Montréal-Est plan flexible

In Montréal-Est, where the vacancy rate for industrial space is below two per cent, RoseFellow will spend $38 million, including the land purchase, to develop an industrial project on 510,253 square feet of vacant land at the corner of Marien Avenue and Highway 40.

RoseFellow purchased the land, which is not far from the Port of Montreal, from two numbered companies for $8.811 million.

Plans call for the construction of two 120,000-square-foot buildings with 32-feet clearance, about 10 per cent office space and communal loading facilities. Construction of the first building would begin in May 2021.

While the intent is to build two buildings, “if we do have a request for a 300,000-square-foot tenant, we will alter that plan and build with one phase, one building,” Jager says.

He predicts there will be a rebirth of new development in the area, given Government of Quebec and City of Montreal plans to invest $100 million to decontaminate and enhance industrial areas in the city’s east end.

The RoseFellow site is free of contamination.

Casselman site between Ottawa, Montreal

In Casselman, RoseFellow and JV partner Bertone – which owns the vacant 931,395-square-foot site off Highway 417 and St-Albert Road – plan to invest $60 million to build either a 560,000-square-foot distribution centre or three 130,000-square-foot buildings for multiple tenants. Construction is scheduled to start in the spring or summer of 2021.

Casselman, about 55 kilometres from downtown Ottawa, is off the main highway linking the nation’s capital and Montreal. The area between the two cities is in high demand from all types of industrial users, Tsoumas says.

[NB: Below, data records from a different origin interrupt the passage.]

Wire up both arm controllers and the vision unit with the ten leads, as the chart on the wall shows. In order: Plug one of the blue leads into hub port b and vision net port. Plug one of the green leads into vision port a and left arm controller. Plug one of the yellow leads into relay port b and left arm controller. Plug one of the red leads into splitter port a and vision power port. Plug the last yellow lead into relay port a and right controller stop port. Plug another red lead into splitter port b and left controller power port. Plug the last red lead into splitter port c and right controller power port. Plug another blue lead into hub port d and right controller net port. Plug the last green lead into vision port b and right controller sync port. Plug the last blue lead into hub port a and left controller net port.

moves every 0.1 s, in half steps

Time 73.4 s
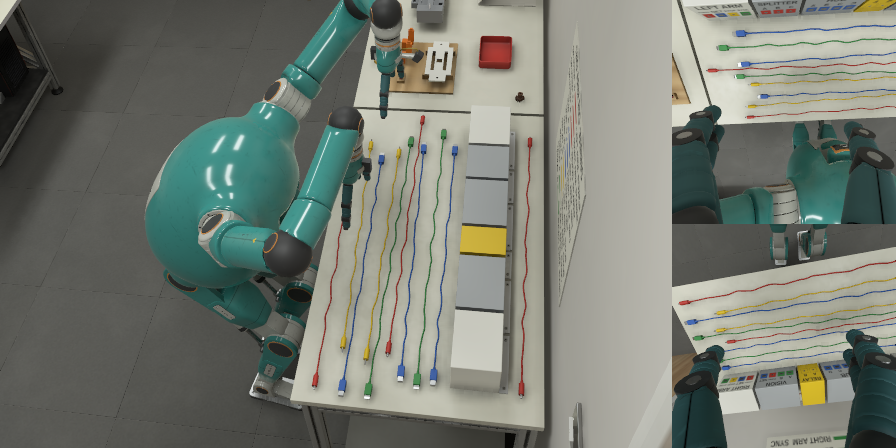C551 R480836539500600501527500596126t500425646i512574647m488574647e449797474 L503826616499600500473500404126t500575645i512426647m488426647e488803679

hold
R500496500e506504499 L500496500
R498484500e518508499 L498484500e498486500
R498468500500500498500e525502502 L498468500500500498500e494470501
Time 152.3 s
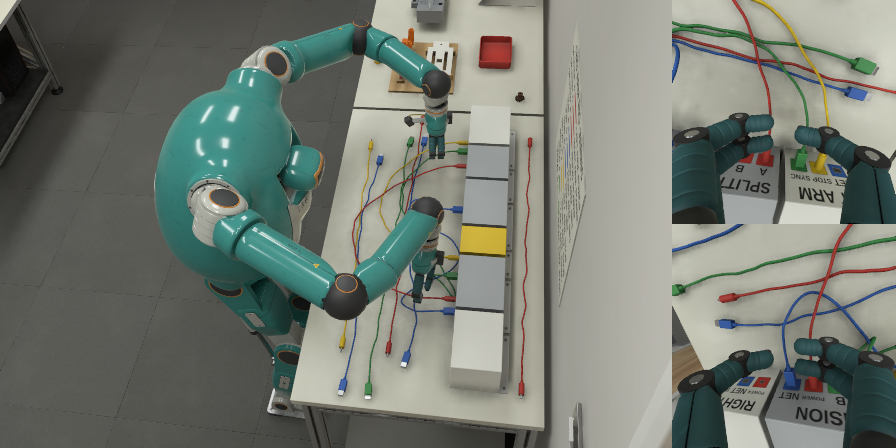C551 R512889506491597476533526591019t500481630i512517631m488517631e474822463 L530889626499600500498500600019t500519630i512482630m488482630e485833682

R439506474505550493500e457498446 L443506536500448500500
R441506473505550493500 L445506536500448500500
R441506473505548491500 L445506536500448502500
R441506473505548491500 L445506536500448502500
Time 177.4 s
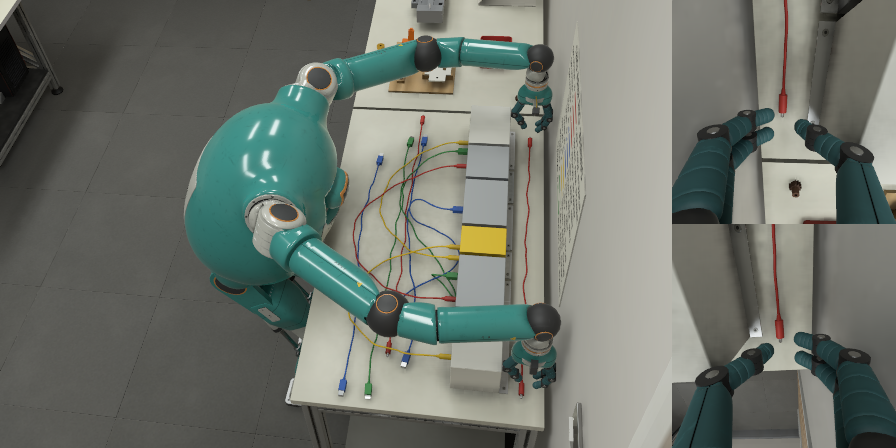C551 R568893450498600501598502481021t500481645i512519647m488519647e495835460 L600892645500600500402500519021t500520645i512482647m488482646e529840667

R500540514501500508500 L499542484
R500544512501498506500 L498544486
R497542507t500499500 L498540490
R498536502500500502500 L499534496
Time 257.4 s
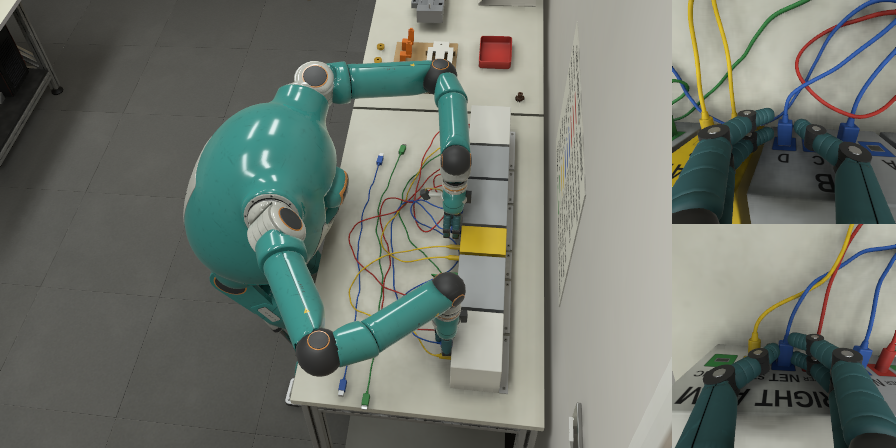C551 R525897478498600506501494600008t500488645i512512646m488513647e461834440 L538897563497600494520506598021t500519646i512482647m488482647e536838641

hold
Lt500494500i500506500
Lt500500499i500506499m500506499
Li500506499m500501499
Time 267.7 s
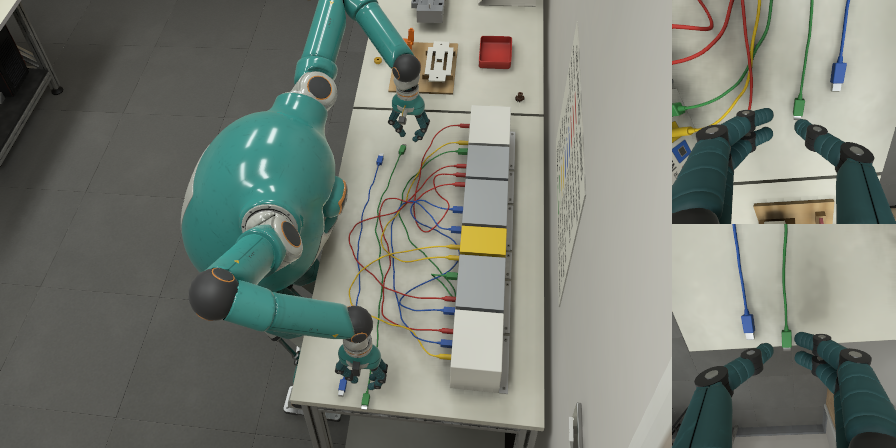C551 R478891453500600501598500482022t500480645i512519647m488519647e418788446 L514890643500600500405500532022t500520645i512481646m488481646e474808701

“There’s a significant interest and demand from clients who are not interested or looking to build in the province (of Quebec) but want to stay close to the ‘invisible border’ (between Quebec and Ontario),” Jager says.

“We’ve received requests from e-commerce-type clients who have asked us if we have properties in Ontario, so we started our search and created the JV with the Bertone Group.”

Buildings at all three sites will have a similar concrete look RoseFellow plans to use for all of its future industrial projects.

“You’ll be able to notice what is a RoseFellow building. It’s something we’ve spent a lot of time working on,” Jager says.

RoseFellow’s other projects

Meanwhile, RoseFellow plans to begin construction at the end of August of its first project, the $90-million Le 111, an 11-storey, 270-unit luxury multiresidential building in the Montreal borough of Saint-Laurent.

RoseFellow plans to increase its multires portfolio to a few thousand units over the next five years.

In addition, an office redevelopment project in the Mile-End area of Montreal should be announced in a few months, Jager says.